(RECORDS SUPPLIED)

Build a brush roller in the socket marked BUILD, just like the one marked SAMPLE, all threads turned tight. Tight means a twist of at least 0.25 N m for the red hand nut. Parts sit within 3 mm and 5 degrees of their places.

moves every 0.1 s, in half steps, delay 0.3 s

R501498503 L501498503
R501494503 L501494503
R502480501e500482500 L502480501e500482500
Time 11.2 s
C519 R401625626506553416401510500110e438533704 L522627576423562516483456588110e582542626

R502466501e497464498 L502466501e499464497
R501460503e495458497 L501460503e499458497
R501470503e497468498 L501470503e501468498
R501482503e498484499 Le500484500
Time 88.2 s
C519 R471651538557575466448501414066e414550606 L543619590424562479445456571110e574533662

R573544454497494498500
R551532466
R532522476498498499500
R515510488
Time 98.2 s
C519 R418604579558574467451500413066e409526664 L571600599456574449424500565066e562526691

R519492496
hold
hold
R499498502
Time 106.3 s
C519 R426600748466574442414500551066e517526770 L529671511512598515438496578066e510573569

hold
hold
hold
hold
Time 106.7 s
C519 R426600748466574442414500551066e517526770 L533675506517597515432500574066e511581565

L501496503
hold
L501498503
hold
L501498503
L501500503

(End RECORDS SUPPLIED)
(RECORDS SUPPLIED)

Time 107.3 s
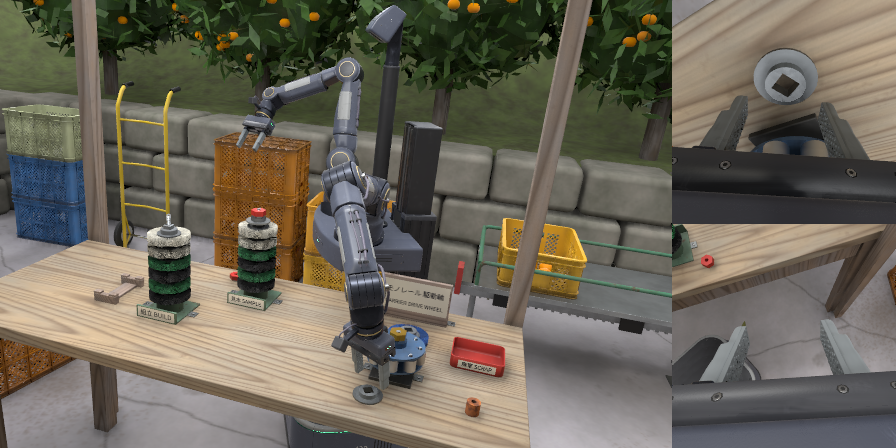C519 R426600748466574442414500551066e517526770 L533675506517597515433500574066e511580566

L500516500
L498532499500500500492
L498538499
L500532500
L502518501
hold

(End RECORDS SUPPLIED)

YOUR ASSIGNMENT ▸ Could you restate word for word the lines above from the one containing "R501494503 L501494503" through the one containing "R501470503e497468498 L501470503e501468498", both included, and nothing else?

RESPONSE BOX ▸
R501494503 L501494503
R502480501e500482500 L502480501e500482500
Time 11.2 s
C519 R401625626506553416401510500110e438533704 L522627576423562516483456588110e582542626

R502466501e497464498 L502466501e499464497
R501460503e495458497 L501460503e499458497
R501470503e497468498 L501470503e501468498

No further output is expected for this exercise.